Use of Metastore: Whenever you fire a query from your Hive CLI, the Execution engine gathers all the details regarding the table and creates an Execution plan(Job). These details comes from Metastore. Finally the Execution engine sends the Job to Hadoop. From here, the common Hadoop Map Reduce Job is executed and the result is send back to Hive. The Name node communicates with Execution engine to successfully execute the MR Job.
Above diagram is excellent one to understand Hive and hadoop communication.
Regarding Hive-Metastore (not hadoop - metastore):
It is not necessary/compulsory to have metastore in your hadoop environment as it is only required if you are using HIVE on top of your HDFS cluster.

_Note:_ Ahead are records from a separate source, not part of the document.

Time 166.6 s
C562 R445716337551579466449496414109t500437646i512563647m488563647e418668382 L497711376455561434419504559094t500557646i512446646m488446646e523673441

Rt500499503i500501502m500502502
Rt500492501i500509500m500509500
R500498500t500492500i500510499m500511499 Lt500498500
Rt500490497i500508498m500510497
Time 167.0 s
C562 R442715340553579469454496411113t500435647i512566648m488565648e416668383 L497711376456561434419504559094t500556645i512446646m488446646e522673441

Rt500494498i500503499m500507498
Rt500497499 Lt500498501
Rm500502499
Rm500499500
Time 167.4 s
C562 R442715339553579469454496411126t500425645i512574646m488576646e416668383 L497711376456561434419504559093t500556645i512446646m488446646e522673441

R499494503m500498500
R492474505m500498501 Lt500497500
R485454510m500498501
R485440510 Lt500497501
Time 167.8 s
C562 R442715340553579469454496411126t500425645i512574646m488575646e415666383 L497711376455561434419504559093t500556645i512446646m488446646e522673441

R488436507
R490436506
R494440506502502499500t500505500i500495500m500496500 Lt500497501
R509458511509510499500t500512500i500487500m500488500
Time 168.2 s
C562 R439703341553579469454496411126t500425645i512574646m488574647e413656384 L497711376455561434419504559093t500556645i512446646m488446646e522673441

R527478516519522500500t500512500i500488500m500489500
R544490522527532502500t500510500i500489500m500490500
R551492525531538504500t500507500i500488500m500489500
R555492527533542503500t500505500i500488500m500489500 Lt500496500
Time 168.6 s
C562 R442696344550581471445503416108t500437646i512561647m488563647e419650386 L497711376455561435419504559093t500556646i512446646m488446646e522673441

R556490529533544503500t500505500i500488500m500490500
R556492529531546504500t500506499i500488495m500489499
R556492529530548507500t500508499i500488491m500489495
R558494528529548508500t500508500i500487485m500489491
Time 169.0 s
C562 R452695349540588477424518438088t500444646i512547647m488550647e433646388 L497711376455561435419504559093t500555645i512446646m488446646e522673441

Metastore is the metadata repository for HIVE only and used by HIVE to store created database object's meta information only(not actual data, which is already in HDFS because HIVE do not store data. Hive uses already stored datain File system)
Hive implementation required a metastore service using any RDBMS.
Regarding Namenode (hadoop -namenode):
core part of Hadoop, which behaves like metastore for cluster.
Not a RDBMS . Stores file system meta info in File System only.